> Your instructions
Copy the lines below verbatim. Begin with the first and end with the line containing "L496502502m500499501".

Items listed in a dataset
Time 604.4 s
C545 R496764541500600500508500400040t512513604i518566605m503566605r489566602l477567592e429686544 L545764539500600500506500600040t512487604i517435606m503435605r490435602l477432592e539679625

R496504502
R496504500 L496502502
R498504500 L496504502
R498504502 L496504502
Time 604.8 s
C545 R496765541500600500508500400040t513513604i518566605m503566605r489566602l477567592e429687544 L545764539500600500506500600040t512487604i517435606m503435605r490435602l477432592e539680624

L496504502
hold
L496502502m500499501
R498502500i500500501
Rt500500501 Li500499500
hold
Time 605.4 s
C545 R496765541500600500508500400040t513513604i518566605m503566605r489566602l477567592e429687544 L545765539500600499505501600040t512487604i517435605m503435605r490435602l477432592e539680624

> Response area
Time 604.4 s
C545 R496764541500600500508500400040t512513604i518566605m503566605r489566602l477567592e429686544 L545764539500600500506500600040t512487604i517435606m503435605r490435602l477432592e539679625

R496504502
R496504500 L496502502
R498504500 L496504502
R498504502 L496504502
Time 604.8 s
C545 R496765541500600500508500400040t513513604i518566605m503566605r489566602l477567592e429687544 L545764539500600500506500600040t512487604i517435606m503435605r490435602l477432592e539680624

L496504502
hold
L496502502m500499501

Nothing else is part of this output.